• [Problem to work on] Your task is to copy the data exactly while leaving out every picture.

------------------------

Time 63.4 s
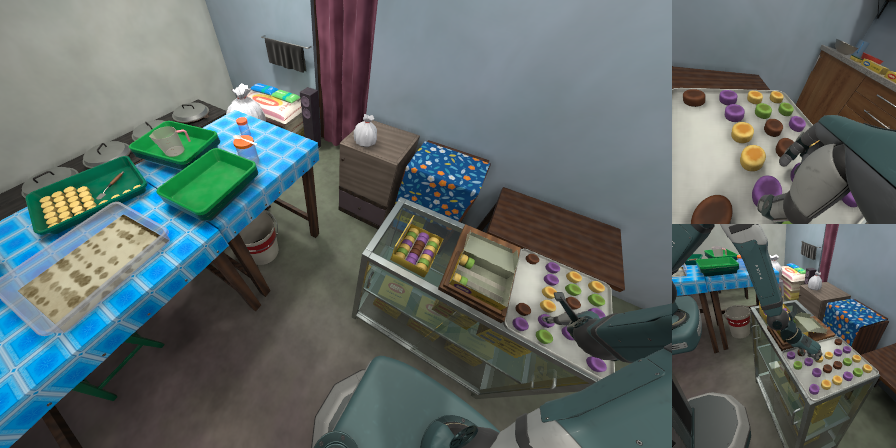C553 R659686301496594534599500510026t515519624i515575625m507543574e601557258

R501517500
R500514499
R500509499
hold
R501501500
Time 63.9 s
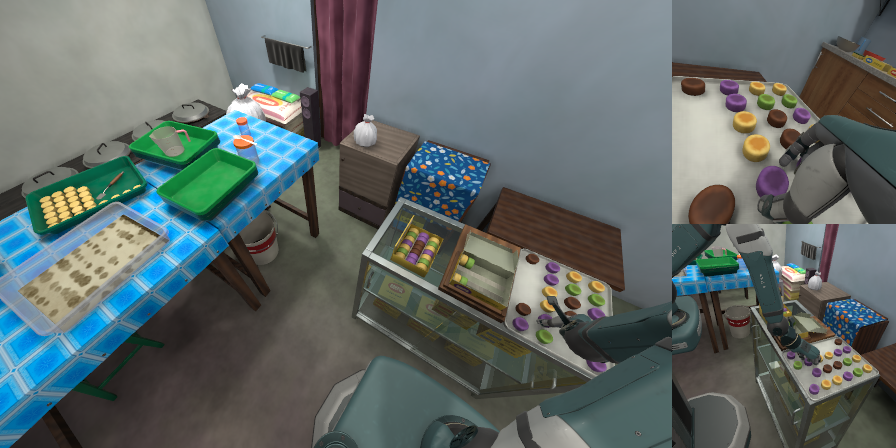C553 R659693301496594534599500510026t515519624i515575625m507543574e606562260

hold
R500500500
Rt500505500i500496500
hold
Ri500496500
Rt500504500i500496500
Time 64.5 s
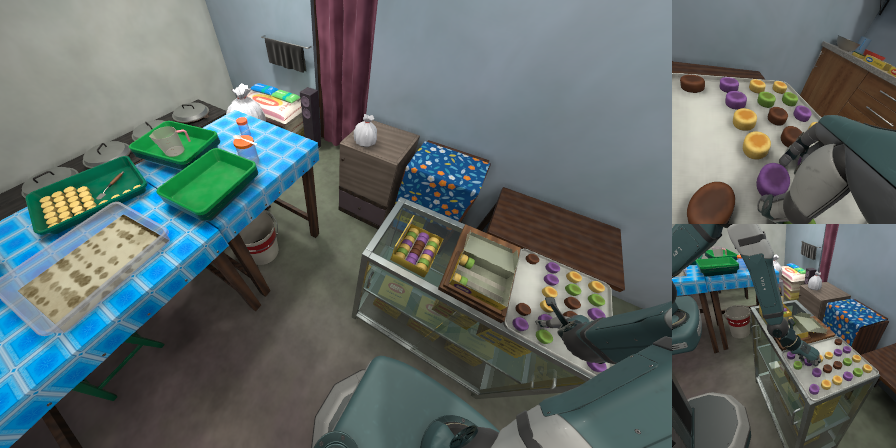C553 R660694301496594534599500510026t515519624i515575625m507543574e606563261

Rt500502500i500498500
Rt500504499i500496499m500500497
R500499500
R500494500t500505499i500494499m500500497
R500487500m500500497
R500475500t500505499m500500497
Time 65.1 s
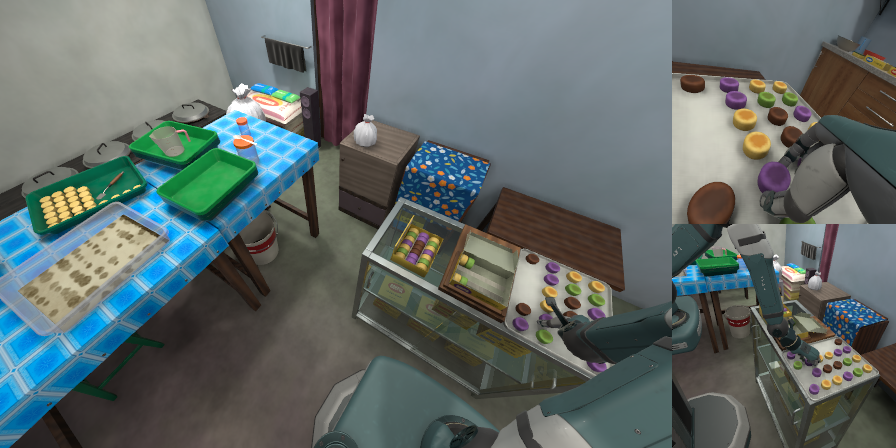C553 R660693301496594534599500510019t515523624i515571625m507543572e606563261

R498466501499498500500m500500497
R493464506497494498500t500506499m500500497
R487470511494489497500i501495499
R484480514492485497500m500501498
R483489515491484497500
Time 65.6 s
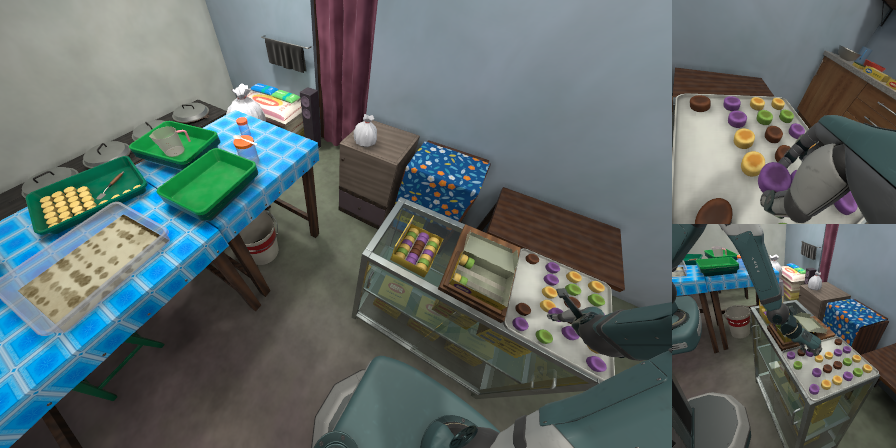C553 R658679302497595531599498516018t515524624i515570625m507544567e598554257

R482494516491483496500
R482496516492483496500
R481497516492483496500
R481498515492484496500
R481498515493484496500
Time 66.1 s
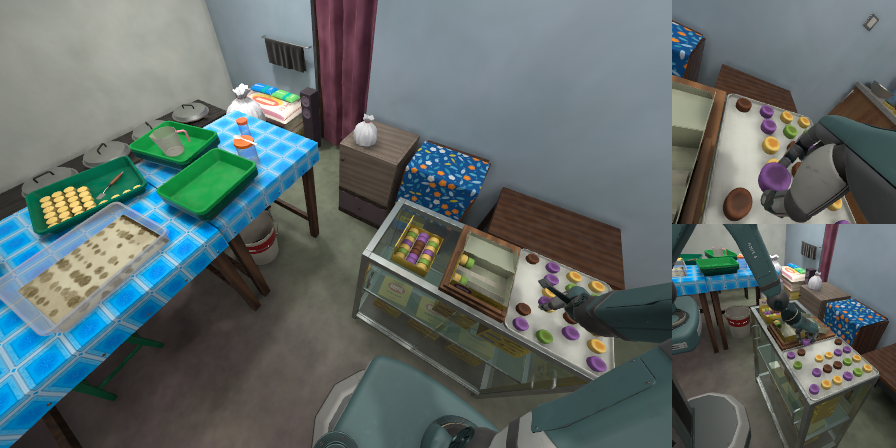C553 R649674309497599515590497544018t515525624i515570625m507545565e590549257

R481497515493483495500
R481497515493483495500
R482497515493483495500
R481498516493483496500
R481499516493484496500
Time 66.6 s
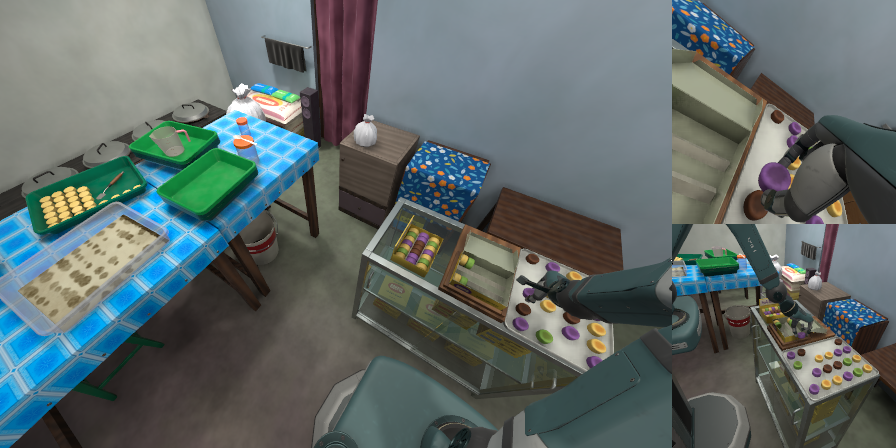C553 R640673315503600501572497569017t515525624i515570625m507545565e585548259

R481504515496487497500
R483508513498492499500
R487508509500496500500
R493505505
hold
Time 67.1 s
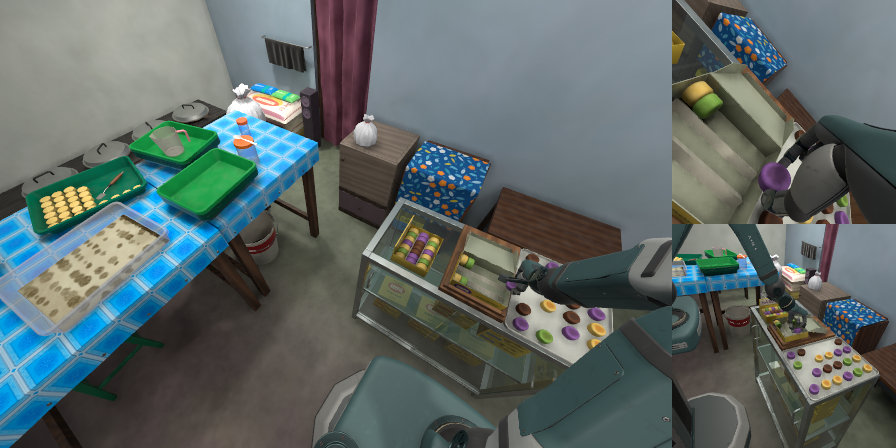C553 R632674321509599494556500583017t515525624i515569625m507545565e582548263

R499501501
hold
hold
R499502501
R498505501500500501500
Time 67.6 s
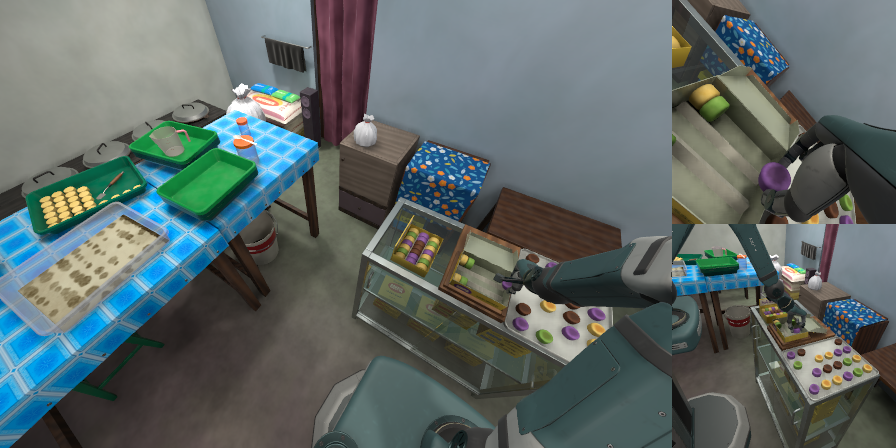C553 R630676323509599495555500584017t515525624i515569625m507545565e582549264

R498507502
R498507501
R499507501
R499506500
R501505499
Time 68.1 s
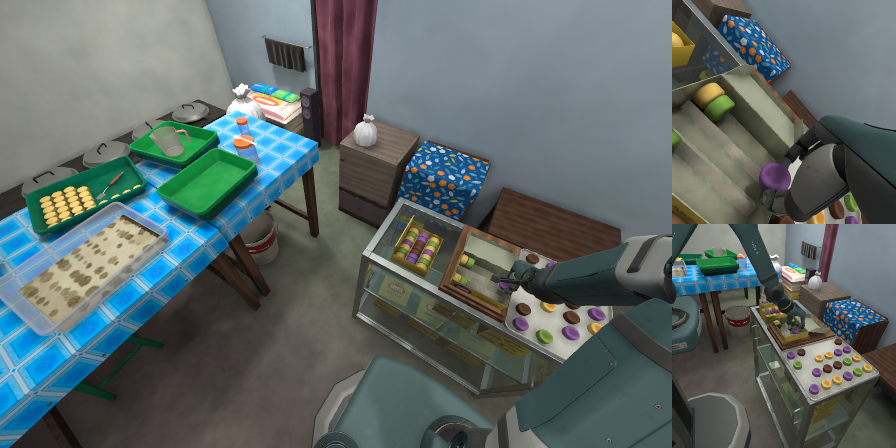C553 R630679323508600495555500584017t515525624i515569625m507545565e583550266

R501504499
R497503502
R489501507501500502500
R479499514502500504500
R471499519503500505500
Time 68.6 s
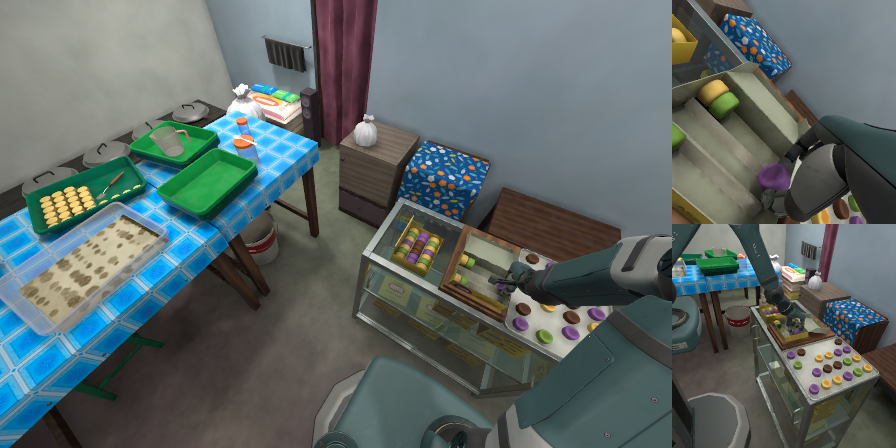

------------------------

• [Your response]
Time 63.4 s
C553 R659686301496594534599500510026t515519624i515575625m507543574e601557258

R501517500
R500514499
R500509499
hold
R501501500
Time 63.9 s
C553 R659693301496594534599500510026t515519624i515575625m507543574e606562260

hold
R500500500
Rt500505500i500496500
hold
Ri500496500
Rt500504500i500496500
Time 64.5 s
C553 R660694301496594534599500510026t515519624i515575625m507543574e606563261

Rt500502500i500498500
Rt500504499i500496499m500500497
R500499500
R500494500t500505499i500494499m500500497
R500487500m500500497
R500475500t500505499m500500497
Time 65.1 s
C553 R660693301496594534599500510019t515523624i515571625m507543572e606563261

R498466501499498500500m500500497
R493464506497494498500t500506499m500500497
R487470511494489497500i501495499
R484480514492485497500m500501498
R483489515491484497500
Time 65.6 s
C553 R658679302497595531599498516018t515524624i515570625m507544567e598554257

R482494516491483496500
R482496516492483496500
R481497516492483496500
R481498515492484496500
R481498515493484496500
Time 66.1 s
C553 R649674309497599515590497544018t515525624i515570625m507545565e590549257

R481497515493483495500
R481497515493483495500
R482497515493483495500
R481498516493483496500
R481499516493484496500
Time 66.6 s
C553 R640673315503600501572497569017t515525624i515570625m507545565e585548259

R481504515496487497500
R483508513498492499500
R487508509500496500500
R493505505
hold
Time 67.1 s
C553 R632674321509599494556500583017t515525624i515569625m507545565e582548263

R499501501
hold
hold
R499502501
R498505501500500501500
Time 67.6 s
C553 R630676323509599495555500584017t515525624i515569625m507545565e582549264

R498507502
R498507501
R499507501
R499506500
R501505499
Time 68.1 s
C553 R630679323508600495555500584017t515525624i515569625m507545565e583550266

R501504499
R497503502
R489501507501500502500
R479499514502500504500
R471499519503500505500
Time 68.6 s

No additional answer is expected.